To her terror she found out her boyfriend set this all up with the other boys
and in cahoots they held her down and gang-raped her. This
horror has affected her ever since though she has tried to come to terms with
it and get past it. In trying to deal with the memories she
began to feel she had somehow brought it on and continued to have a
relationship with the boy. Though all of the boys told others at
school what they had done everyone looked down on Roxanne calling her slut and
worse. She had no friends when she tried to reach out to
other girls they would call her names and humiliate her. She finally begged
her father to send her to Exeter a prestigious private boarding school (and the
most expensive private boarding school in the U.S.) so that she could start
over where no one knew her. Life was tolerable for a while
but she could not rid herself of the shame and began to eat to self-medicate to
try to make the bad feelings and memories go away. She gained
30 lbs. the first year there. When she went home during the
holidays her family freaked. They tried to help her but also they
criticized her and made fun of her for being what they considered so
fat. Their jibes did not stop her food bingeing.
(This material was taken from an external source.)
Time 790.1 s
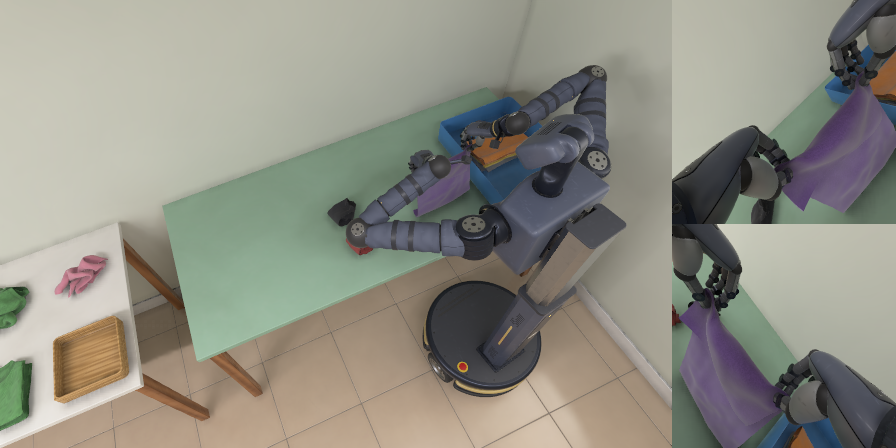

Relationships came and went both male and female and her
weight rose with every new criticism by friend, foe and family.
The more they made her feel bad about her weight the more she ate to make
herself feel calmer. She began to avoid going home and finally
stopped going home all together though her parents continued to support her in
school and for a time on her own until she disappeared because she could not
take their criticisms anymore. She dove into a pit of
perversions with strangers, and taking chances with her life with sordid
characters she met over the internet or on the street. She would do
anything to try to make the awful pain go away but it never did and she began
to feel so low she let others degrade her because she thought it might purge
her of her awfulness. And her weight continued to
rise. Her story is such a brutal one but such an intense look
into the psyche of a highly functioning yet broken human being.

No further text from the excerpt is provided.